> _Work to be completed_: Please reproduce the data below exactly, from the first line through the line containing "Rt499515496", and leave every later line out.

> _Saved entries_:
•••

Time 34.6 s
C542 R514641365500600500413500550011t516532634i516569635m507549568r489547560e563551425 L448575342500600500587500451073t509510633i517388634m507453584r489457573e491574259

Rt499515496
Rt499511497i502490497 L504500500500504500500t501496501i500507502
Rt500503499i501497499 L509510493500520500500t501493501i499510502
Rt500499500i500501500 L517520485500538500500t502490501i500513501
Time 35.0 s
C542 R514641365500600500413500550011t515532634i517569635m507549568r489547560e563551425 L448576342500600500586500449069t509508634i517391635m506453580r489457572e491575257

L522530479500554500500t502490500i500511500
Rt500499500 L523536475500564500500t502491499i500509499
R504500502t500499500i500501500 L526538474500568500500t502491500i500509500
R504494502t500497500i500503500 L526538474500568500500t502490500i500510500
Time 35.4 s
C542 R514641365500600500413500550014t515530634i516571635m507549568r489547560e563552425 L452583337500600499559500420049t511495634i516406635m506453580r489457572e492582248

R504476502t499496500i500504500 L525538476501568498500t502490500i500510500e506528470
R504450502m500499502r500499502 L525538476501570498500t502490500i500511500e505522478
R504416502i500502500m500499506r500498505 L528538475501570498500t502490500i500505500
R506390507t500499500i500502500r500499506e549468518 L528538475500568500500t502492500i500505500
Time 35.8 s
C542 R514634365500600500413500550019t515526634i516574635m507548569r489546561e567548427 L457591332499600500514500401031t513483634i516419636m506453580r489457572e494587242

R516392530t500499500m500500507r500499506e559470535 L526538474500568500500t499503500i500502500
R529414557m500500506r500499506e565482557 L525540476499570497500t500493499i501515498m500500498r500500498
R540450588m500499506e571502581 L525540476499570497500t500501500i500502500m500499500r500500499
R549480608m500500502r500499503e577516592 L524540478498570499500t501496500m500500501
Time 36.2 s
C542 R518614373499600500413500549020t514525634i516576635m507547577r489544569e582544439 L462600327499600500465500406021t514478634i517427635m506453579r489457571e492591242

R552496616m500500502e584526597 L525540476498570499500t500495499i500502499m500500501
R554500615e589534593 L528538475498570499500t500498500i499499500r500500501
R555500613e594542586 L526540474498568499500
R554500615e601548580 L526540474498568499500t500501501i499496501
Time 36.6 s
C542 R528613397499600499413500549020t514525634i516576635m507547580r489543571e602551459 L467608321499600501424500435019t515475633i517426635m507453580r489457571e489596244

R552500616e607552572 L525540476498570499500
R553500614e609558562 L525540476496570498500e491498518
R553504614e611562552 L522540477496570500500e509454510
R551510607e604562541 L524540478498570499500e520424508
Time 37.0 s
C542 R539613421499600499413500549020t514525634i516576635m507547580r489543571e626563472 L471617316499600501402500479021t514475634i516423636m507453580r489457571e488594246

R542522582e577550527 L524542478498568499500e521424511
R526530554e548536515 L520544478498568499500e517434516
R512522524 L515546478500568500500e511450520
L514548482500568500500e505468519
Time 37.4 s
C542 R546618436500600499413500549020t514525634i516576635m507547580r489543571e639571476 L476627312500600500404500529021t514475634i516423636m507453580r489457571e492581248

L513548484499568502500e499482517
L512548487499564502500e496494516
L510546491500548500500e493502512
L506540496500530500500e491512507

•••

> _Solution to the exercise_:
Time 34.6 s
C542 R514641365500600500413500550011t516532634i516569635m507549568r489547560e563551425 L448575342500600500587500451073t509510633i517388634m507453584r489457573e491574259

Rt499515496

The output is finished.